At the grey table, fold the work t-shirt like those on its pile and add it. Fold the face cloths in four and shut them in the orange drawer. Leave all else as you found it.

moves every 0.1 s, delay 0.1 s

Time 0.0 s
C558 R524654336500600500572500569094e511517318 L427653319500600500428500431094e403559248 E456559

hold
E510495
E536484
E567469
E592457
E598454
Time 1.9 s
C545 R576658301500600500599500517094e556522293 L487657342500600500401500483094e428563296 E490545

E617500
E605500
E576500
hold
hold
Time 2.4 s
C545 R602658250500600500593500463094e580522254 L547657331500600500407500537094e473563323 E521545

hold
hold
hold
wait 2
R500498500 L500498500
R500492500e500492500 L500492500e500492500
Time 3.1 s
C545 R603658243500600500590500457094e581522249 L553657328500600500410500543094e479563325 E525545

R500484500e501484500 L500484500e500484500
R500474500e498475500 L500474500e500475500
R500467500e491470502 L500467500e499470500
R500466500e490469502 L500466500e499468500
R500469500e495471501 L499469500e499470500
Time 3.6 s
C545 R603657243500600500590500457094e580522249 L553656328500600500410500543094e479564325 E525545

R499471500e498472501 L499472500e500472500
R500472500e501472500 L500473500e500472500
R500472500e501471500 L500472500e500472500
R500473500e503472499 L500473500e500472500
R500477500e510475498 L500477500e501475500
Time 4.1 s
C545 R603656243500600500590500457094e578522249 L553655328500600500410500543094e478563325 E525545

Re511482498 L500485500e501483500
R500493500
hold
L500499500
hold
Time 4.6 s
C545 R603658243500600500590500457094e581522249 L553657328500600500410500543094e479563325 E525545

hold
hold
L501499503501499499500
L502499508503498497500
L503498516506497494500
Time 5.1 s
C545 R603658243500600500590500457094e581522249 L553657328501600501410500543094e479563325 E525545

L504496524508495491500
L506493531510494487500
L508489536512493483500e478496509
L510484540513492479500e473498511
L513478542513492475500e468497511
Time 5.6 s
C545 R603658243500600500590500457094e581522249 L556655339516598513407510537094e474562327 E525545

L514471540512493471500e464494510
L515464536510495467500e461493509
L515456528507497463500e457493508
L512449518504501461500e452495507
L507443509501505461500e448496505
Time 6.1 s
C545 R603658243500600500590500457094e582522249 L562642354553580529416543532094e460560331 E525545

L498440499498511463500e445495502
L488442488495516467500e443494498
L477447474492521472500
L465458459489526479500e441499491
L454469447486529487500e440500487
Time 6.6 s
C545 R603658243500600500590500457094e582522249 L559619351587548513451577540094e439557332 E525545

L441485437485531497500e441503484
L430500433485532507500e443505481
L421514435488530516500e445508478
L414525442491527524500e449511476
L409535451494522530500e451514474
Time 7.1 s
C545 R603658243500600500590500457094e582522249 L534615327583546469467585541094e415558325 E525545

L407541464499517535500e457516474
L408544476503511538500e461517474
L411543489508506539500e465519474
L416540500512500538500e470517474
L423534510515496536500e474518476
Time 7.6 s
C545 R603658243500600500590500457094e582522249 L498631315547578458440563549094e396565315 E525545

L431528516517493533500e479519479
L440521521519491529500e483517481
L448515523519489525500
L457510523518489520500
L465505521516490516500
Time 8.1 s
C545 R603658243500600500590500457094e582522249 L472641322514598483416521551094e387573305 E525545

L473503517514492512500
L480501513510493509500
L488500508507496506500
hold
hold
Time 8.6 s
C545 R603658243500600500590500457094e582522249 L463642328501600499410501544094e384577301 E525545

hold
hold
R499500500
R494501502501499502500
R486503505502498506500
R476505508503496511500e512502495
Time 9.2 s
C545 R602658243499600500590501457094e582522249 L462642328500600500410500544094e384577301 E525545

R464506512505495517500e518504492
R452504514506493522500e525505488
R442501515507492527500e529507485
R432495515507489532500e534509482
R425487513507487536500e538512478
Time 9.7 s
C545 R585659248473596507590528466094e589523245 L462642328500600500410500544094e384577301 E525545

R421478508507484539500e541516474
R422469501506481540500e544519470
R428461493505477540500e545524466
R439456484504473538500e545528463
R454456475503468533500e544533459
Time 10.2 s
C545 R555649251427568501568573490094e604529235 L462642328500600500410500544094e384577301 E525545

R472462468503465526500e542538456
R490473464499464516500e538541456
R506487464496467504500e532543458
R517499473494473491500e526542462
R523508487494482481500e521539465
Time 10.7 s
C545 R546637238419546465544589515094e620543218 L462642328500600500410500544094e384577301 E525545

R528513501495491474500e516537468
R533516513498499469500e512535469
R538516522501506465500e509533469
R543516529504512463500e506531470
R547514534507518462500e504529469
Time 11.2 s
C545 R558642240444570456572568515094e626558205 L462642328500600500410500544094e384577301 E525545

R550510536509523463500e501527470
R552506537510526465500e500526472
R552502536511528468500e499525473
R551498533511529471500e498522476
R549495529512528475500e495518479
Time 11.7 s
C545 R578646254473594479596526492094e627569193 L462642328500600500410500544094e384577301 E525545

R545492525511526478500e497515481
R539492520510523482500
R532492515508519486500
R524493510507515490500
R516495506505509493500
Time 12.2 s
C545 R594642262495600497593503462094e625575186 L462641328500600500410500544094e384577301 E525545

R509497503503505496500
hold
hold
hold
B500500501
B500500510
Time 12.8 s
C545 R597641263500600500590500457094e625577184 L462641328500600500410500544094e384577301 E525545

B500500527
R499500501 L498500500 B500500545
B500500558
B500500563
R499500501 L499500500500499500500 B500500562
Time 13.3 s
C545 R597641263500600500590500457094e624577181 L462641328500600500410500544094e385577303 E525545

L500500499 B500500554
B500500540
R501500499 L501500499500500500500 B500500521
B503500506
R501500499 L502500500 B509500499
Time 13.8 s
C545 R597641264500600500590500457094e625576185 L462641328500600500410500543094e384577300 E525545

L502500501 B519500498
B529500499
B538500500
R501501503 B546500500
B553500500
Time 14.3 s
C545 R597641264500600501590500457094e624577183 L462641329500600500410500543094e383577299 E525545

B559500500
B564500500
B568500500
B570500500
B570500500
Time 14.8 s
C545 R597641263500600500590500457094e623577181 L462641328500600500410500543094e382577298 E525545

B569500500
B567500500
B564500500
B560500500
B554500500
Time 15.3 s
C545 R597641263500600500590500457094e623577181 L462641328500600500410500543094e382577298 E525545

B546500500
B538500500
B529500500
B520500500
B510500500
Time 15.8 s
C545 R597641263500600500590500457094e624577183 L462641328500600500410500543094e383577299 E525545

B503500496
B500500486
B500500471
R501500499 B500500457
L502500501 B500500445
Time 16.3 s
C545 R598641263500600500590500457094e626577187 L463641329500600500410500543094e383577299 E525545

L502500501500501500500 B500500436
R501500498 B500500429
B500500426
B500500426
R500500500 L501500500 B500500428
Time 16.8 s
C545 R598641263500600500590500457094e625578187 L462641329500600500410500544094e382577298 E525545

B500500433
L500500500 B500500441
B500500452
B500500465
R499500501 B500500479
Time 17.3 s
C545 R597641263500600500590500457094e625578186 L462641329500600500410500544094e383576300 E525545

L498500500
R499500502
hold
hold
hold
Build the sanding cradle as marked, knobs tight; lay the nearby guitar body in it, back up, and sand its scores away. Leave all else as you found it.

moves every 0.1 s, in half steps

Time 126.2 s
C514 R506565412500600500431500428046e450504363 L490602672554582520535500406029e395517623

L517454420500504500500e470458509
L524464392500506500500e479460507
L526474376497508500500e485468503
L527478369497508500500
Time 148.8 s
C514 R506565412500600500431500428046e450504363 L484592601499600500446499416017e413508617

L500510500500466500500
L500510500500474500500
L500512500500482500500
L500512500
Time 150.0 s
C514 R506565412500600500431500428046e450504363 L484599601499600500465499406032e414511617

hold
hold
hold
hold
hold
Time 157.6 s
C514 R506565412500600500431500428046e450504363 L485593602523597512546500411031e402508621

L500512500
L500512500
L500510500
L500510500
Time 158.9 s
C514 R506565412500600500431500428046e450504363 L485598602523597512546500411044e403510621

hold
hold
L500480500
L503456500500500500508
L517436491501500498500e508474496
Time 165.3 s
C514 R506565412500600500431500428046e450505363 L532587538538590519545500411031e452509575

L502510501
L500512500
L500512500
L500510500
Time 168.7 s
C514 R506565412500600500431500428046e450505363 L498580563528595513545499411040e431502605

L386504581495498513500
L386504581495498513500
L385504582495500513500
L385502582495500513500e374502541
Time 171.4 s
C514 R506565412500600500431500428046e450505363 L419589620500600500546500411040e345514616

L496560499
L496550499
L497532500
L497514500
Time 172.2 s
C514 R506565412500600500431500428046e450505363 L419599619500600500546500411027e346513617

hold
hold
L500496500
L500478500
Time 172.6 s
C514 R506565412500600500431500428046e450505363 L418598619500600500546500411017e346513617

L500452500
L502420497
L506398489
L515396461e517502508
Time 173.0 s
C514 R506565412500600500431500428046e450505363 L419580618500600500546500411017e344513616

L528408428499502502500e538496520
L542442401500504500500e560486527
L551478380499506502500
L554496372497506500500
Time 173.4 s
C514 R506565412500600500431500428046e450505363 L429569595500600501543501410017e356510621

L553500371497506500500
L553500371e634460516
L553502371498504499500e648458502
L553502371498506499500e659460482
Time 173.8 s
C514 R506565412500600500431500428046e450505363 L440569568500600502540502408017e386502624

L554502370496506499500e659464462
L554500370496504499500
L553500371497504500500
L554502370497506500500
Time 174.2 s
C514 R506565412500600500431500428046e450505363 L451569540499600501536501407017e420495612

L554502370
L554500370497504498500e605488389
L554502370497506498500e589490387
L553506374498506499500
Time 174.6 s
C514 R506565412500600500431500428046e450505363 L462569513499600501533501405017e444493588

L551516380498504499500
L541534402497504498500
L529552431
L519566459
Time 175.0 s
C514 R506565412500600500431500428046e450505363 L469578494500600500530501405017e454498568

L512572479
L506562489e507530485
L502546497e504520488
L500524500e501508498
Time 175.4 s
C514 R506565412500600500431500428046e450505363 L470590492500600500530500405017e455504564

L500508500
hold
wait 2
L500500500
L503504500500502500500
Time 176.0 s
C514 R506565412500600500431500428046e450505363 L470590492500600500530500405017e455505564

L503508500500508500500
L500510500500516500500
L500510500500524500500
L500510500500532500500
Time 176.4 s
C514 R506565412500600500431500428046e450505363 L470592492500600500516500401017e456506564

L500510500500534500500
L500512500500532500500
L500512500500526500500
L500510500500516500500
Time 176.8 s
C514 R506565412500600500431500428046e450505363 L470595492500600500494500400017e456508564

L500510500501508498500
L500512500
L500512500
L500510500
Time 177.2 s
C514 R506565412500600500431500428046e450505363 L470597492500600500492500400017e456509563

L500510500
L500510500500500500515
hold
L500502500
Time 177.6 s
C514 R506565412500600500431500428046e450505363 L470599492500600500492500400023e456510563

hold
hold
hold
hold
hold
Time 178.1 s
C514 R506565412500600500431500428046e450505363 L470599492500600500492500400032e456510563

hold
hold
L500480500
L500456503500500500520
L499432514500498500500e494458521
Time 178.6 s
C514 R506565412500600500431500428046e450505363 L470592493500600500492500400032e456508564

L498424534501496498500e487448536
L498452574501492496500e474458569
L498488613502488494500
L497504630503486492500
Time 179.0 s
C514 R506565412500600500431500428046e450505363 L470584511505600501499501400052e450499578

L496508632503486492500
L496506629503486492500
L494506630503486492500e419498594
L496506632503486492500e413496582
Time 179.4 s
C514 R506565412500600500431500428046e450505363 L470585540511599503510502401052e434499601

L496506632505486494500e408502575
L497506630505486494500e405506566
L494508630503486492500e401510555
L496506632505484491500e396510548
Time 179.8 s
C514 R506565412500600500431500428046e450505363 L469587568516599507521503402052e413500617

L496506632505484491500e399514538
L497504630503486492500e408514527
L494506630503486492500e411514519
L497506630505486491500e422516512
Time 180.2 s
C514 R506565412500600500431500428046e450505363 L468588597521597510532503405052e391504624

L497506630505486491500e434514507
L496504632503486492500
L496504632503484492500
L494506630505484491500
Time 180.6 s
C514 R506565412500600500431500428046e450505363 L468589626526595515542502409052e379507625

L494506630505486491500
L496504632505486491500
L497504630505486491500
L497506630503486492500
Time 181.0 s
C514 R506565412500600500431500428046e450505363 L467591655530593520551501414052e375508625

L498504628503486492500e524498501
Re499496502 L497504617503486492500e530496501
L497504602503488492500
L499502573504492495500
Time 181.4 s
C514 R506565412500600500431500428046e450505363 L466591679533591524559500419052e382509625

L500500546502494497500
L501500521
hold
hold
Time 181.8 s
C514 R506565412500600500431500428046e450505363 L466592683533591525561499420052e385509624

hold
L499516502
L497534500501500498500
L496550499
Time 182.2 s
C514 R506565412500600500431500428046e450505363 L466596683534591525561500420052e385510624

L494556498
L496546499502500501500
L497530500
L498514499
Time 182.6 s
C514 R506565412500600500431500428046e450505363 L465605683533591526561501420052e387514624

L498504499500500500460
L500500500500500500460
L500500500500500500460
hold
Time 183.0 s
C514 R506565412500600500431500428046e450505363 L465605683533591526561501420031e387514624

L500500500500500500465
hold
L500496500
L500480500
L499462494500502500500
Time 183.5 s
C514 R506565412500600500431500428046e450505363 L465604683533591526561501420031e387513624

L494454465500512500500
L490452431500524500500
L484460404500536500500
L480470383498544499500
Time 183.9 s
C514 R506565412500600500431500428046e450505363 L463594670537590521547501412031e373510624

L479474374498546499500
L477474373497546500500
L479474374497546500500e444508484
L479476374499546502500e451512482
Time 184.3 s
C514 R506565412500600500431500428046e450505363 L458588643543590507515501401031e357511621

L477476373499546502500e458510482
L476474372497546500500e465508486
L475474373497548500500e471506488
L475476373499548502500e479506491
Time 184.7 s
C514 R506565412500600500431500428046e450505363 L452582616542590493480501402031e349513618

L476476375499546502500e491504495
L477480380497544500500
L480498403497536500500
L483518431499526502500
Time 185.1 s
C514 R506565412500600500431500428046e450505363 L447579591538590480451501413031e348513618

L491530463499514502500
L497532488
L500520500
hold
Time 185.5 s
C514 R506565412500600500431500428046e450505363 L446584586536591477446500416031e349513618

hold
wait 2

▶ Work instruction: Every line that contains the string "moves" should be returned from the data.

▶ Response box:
moves every 0.1 s, delay 0.1 s
moves every 0.1 s, in half steps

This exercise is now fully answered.